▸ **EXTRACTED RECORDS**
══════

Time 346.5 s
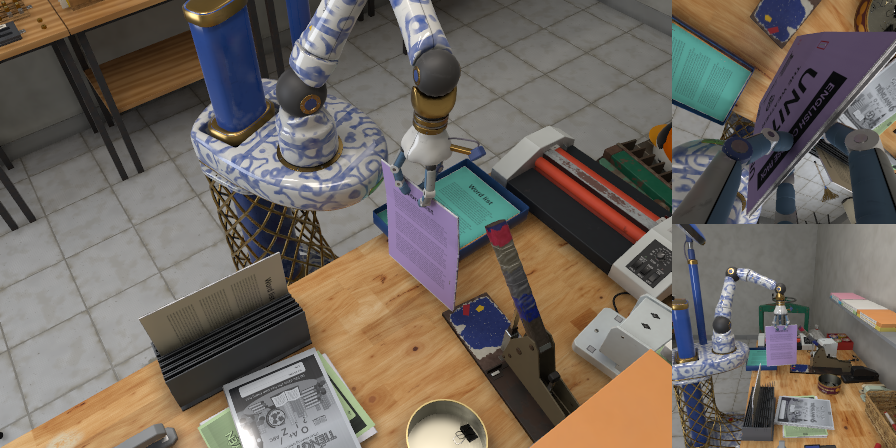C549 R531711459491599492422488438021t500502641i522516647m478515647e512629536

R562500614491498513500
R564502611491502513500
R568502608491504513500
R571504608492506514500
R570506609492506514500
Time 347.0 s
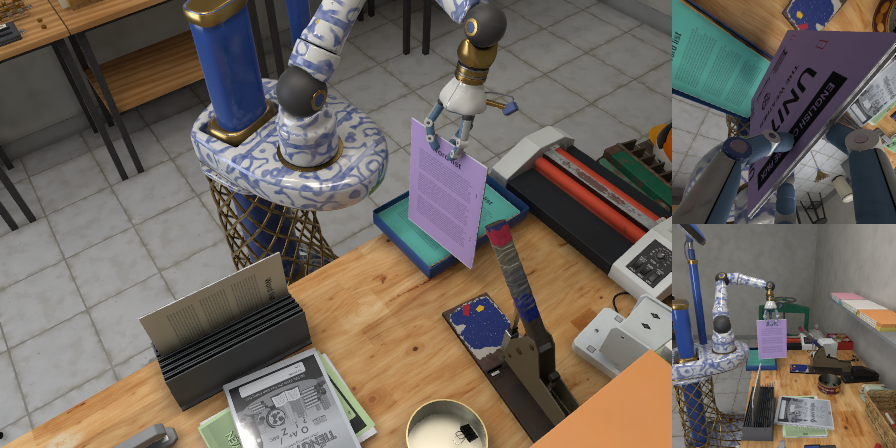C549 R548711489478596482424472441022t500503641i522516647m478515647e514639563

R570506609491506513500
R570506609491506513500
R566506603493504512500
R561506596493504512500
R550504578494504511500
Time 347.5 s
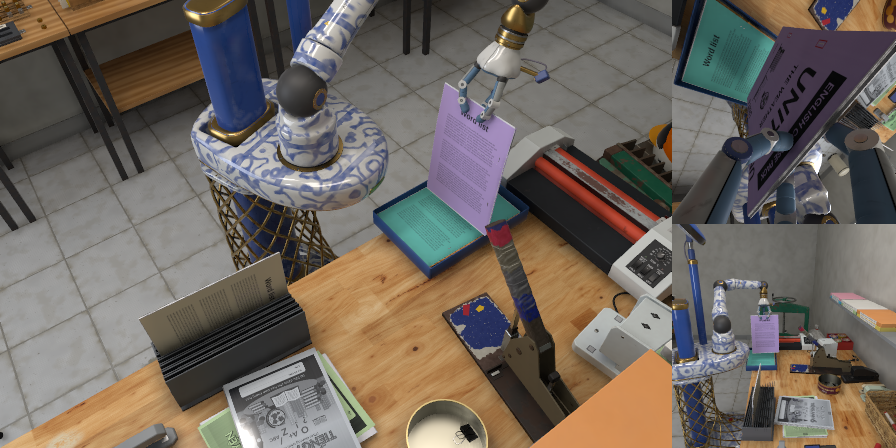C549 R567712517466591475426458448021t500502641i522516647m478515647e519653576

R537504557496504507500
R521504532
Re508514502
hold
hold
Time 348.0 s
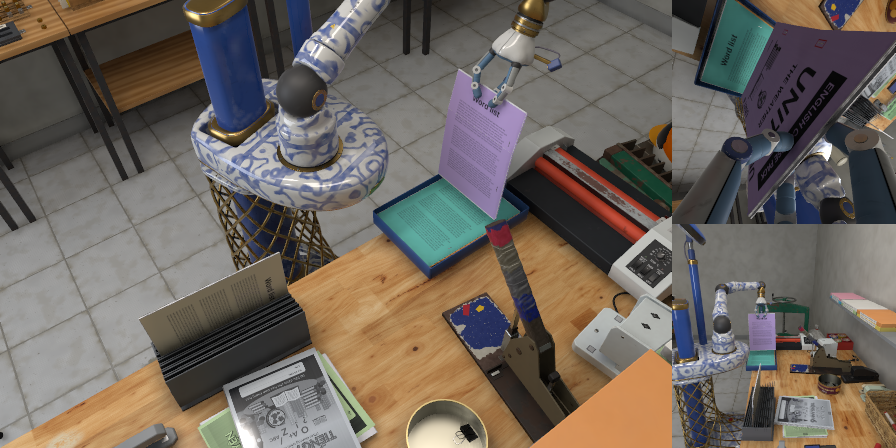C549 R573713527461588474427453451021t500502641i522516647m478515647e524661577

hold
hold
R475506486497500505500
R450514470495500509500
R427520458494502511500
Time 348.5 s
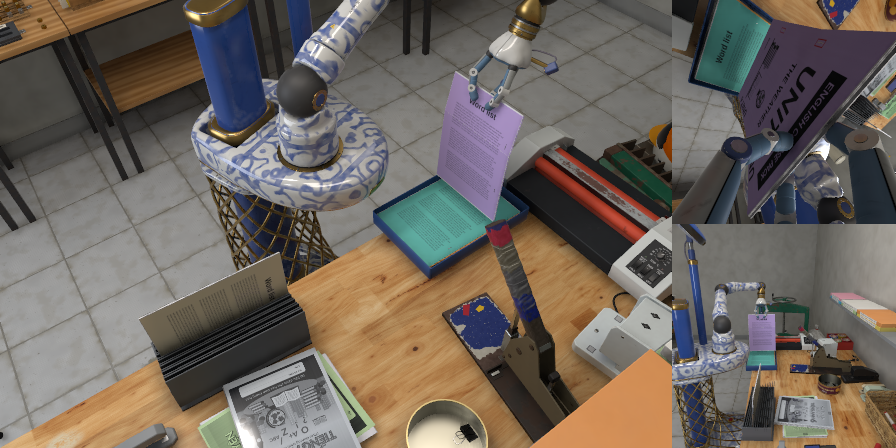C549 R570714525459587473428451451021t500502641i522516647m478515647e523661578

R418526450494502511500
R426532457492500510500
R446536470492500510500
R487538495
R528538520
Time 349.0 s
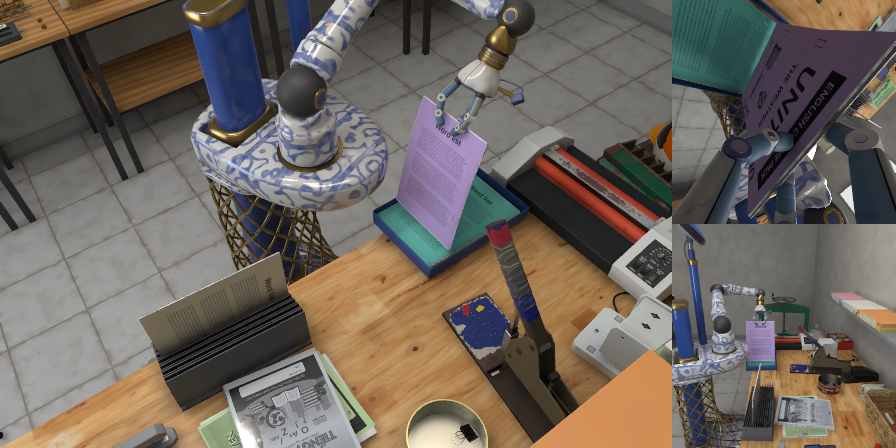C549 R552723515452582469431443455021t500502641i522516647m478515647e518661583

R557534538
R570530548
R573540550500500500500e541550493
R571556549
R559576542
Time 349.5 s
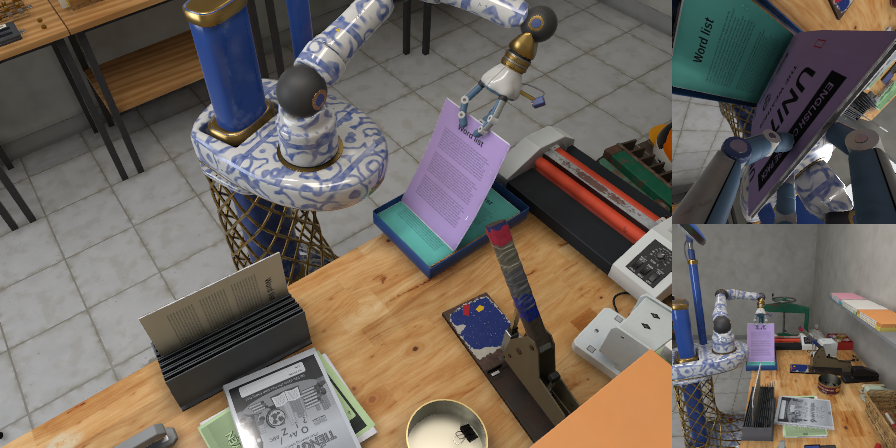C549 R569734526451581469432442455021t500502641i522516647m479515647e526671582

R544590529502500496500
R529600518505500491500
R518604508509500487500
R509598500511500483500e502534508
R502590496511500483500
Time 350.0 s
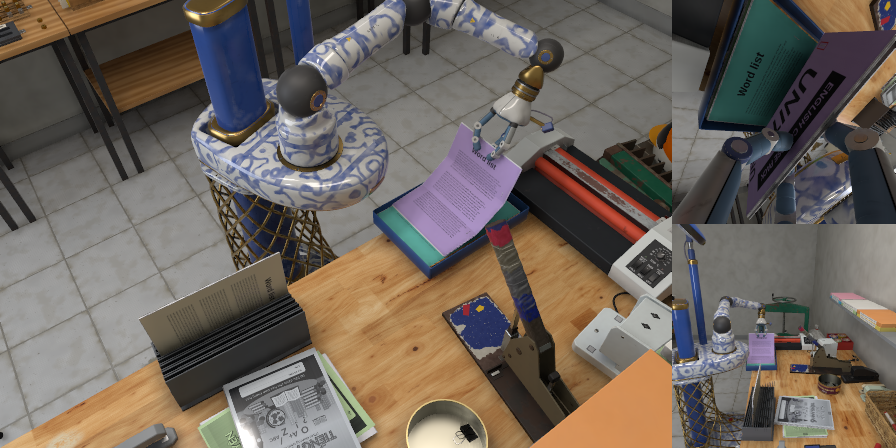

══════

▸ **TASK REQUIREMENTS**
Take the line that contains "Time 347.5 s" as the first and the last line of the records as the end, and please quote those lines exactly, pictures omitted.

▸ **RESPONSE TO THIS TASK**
Time 347.5 s
C549 R567712517466591475426458448021t500502641i522516647m478515647e519653576

R537504557496504507500
R521504532
Re508514502
hold
hold
Time 348.0 s
C549 R573713527461588474427453451021t500502641i522516647m478515647e524661577

hold
hold
R475506486497500505500
R450514470495500509500
R427520458494502511500
Time 348.5 s
C549 R570714525459587473428451451021t500502641i522516647m478515647e523661578

R418526450494502511500
R426532457492500510500
R446536470492500510500
R487538495
R528538520
Time 349.0 s
C549 R552723515452582469431443455021t500502641i522516647m478515647e518661583

R557534538
R570530548
R573540550500500500500e541550493
R571556549
R559576542
Time 349.5 s
C549 R569734526451581469432442455021t500502641i522516647m479515647e526671582

R544590529502500496500
R529600518505500491500
R518604508509500487500
R509598500511500483500e502534508
R502590496511500483500
Time 350.0 s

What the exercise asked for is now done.